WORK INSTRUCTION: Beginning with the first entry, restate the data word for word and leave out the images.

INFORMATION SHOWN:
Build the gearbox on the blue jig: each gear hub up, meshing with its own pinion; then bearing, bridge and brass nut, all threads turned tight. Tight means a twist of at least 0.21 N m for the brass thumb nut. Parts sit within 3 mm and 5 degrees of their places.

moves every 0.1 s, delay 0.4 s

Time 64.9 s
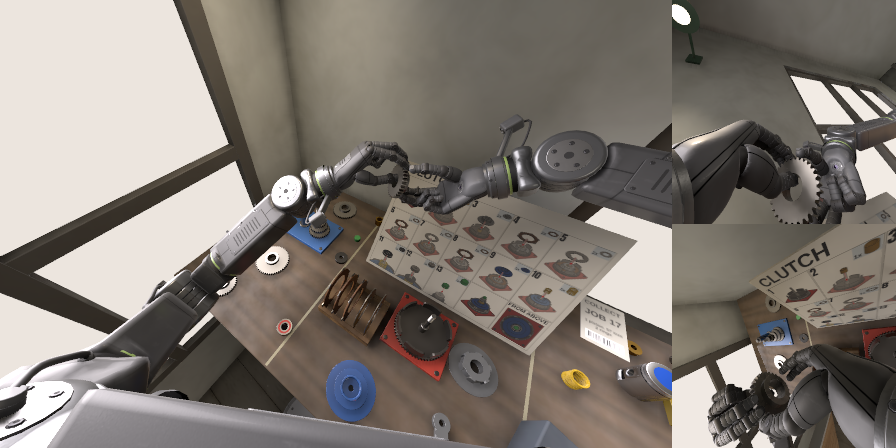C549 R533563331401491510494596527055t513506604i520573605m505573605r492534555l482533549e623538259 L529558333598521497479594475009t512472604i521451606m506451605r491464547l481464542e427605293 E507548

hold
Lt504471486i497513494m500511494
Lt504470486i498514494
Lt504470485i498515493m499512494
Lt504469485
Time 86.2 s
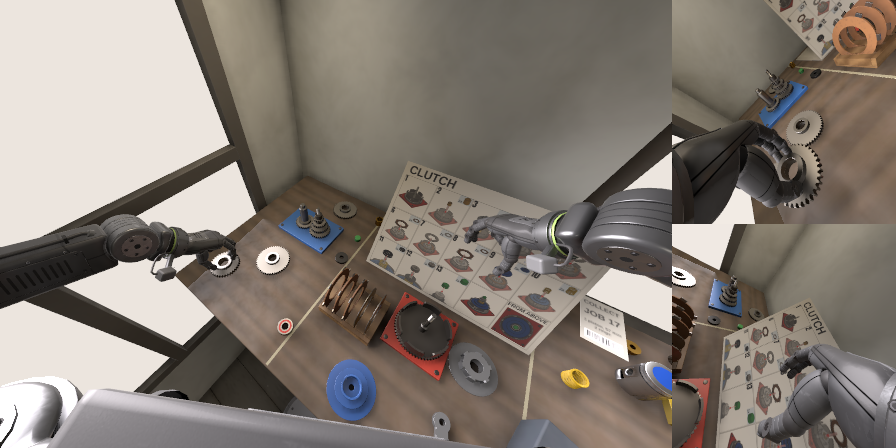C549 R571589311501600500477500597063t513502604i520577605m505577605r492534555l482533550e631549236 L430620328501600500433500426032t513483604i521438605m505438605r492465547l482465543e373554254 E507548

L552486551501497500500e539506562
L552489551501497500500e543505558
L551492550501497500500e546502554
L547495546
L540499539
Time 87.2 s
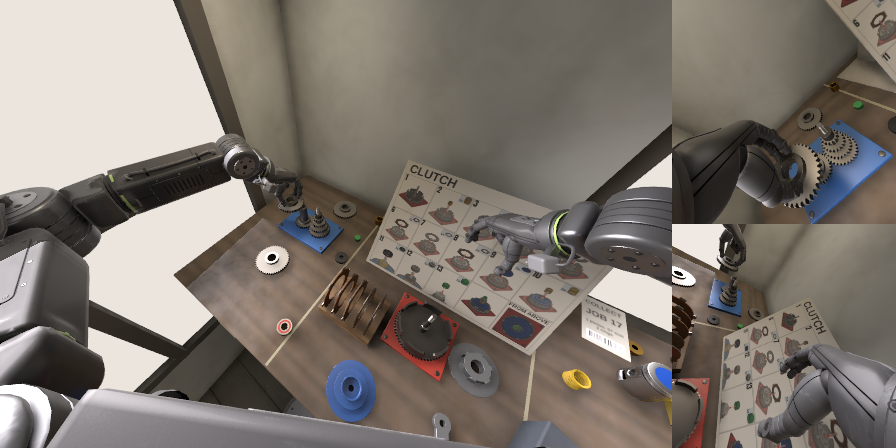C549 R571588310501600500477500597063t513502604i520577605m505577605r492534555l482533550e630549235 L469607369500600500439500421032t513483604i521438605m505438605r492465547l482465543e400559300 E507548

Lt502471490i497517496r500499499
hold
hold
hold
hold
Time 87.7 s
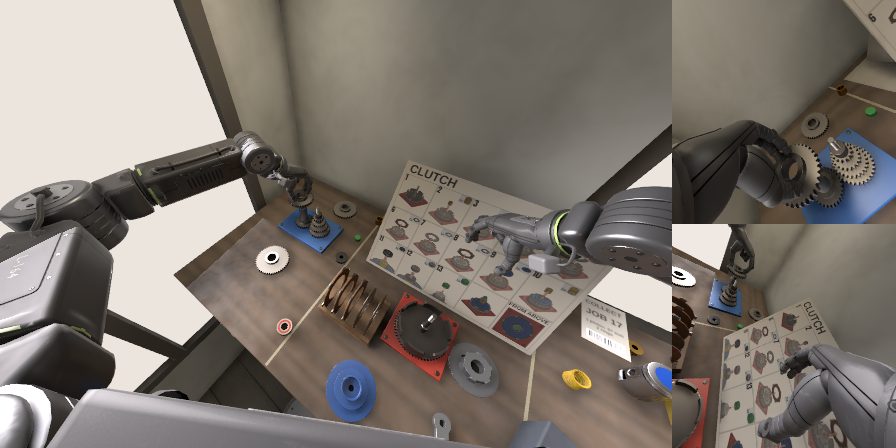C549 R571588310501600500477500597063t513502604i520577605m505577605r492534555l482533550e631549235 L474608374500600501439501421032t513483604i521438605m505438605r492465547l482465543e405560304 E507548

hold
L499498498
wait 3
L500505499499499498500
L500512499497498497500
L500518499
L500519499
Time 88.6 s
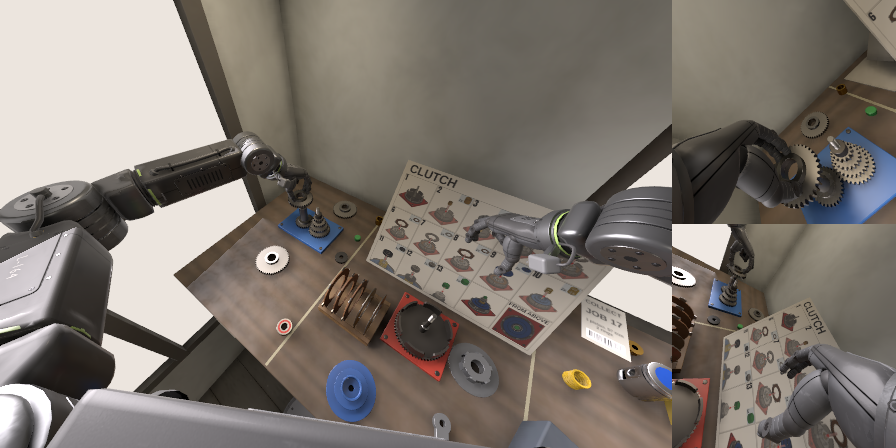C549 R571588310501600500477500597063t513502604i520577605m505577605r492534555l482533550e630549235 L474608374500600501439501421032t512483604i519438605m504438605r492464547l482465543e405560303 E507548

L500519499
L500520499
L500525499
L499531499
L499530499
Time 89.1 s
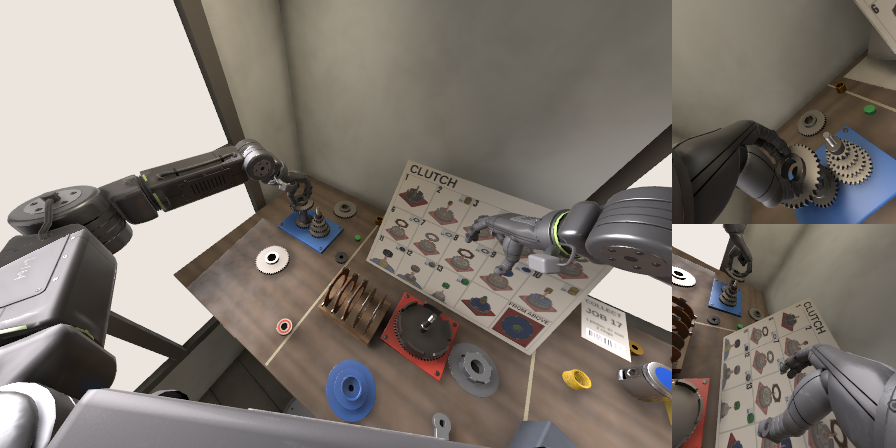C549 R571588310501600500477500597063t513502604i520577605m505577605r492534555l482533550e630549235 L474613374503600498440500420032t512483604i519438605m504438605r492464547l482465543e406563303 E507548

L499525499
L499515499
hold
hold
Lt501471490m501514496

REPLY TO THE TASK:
Build the gearbox on the blue jig: each gear hub up, meshing with its own pinion; then bearing, bridge and brass nut, all threads turned tight. Tight means a twist of at least 0.21 N m for the brass thumb nut. Parts sit within 3 mm and 5 degrees of their places.

moves every 0.1 s, delay 0.4 s

Time 64.9 s
C549 R533563331401491510494596527055t513506604i520573605m505573605r492534555l482533549e623538259 L529558333598521497479594475009t512472604i521451606m506451605r491464547l481464542e427605293 E507548

hold
Lt504471486i497513494m500511494
Lt504470486i498514494
Lt504470485i498515493m499512494
Lt504469485
Time 86.2 s
C549 R571589311501600500477500597063t513502604i520577605m505577605r492534555l482533550e631549236 L430620328501600500433500426032t513483604i521438605m505438605r492465547l482465543e373554254 E507548

L552486551501497500500e539506562
L552489551501497500500e543505558
L551492550501497500500e546502554
L547495546
L540499539
Time 87.2 s
C549 R571588310501600500477500597063t513502604i520577605m505577605r492534555l482533550e630549235 L469607369500600500439500421032t513483604i521438605m505438605r492465547l482465543e400559300 E507548

Lt502471490i497517496r500499499
hold
hold
hold
hold
Time 87.7 s
C549 R571588310501600500477500597063t513502604i520577605m505577605r492534555l482533550e631549235 L474608374500600501439501421032t513483604i521438605m505438605r492465547l482465543e405560304 E507548

hold
L499498498
wait 3
L500505499499499498500
L500512499497498497500
L500518499
L500519499
Time 88.6 s
C549 R571588310501600500477500597063t513502604i520577605m505577605r492534555l482533550e630549235 L474608374500600501439501421032t512483604i519438605m504438605r492464547l482465543e405560303 E507548

L500519499
L500520499
L500525499
L499531499
L499530499
Time 89.1 s
C549 R571588310501600500477500597063t513502604i520577605m505577605r492534555l482533550e630549235 L474613374503600498440500420032t512483604i519438605m504438605r492464547l482465543e406563303 E507548

L499525499
L499515499
hold
hold
Lt501471490m501514496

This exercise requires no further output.